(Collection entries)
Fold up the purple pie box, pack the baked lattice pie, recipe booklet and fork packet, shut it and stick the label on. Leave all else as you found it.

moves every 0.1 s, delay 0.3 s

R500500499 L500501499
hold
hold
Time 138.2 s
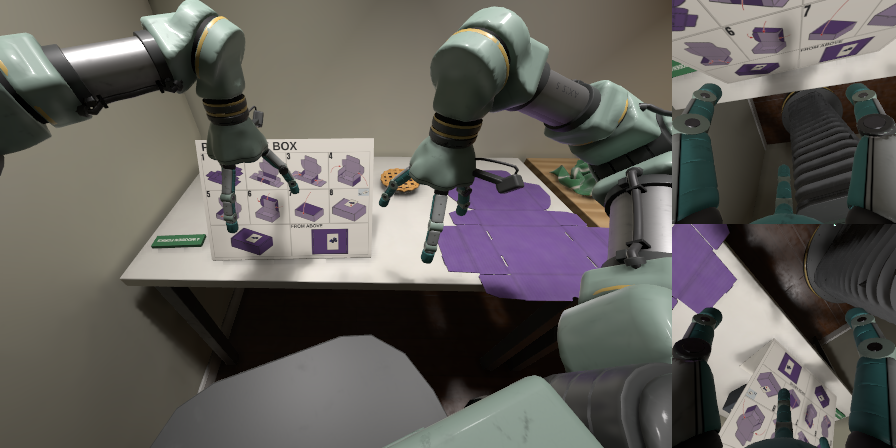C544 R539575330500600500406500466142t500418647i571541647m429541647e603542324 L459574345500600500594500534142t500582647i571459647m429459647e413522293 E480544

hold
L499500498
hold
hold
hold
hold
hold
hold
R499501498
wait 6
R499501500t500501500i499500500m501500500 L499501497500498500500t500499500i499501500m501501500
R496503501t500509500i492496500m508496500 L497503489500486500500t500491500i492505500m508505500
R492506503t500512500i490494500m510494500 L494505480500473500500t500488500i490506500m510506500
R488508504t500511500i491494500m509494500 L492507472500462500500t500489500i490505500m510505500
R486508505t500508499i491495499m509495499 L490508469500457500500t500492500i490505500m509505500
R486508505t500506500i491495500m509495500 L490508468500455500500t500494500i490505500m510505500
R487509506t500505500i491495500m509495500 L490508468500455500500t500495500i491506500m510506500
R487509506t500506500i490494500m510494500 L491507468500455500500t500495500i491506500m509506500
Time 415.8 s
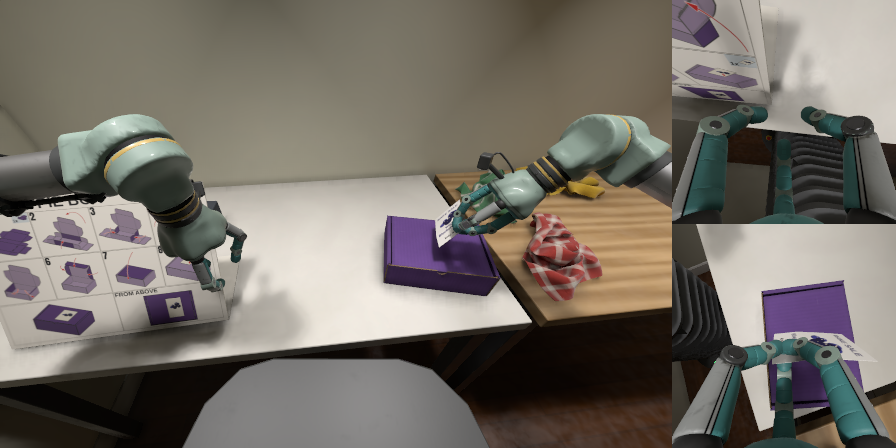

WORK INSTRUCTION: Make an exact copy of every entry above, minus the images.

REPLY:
Fold up the purple pie box, pack the baked lattice pie, recipe booklet and fork packet, shut it and stick the label on. Leave all else as you found it.

moves every 0.1 s, delay 0.3 s

R500500499 L500501499
hold
hold
Time 138.2 s
C544 R539575330500600500406500466142t500418647i571541647m429541647e603542324 L459574345500600500594500534142t500582647i571459647m429459647e413522293 E480544

hold
L499500498
hold
hold
hold
hold
hold
hold
R499501498
wait 6
R499501500t500501500i499500500m501500500 L499501497500498500500t500499500i499501500m501501500
R496503501t500509500i492496500m508496500 L497503489500486500500t500491500i492505500m508505500
R492506503t500512500i490494500m510494500 L494505480500473500500t500488500i490506500m510506500
R488508504t500511500i491494500m509494500 L492507472500462500500t500489500i490505500m510505500
R486508505t500508499i491495499m509495499 L490508469500457500500t500492500i490505500m509505500
R486508505t500506500i491495500m509495500 L490508468500455500500t500494500i490505500m510505500
R487509506t500505500i491495500m509495500 L490508468500455500500t500495500i491506500m510506500
R487509506t500506500i490494500m510494500 L491507468500455500500t500495500i491506500m509506500
Time 415.8 s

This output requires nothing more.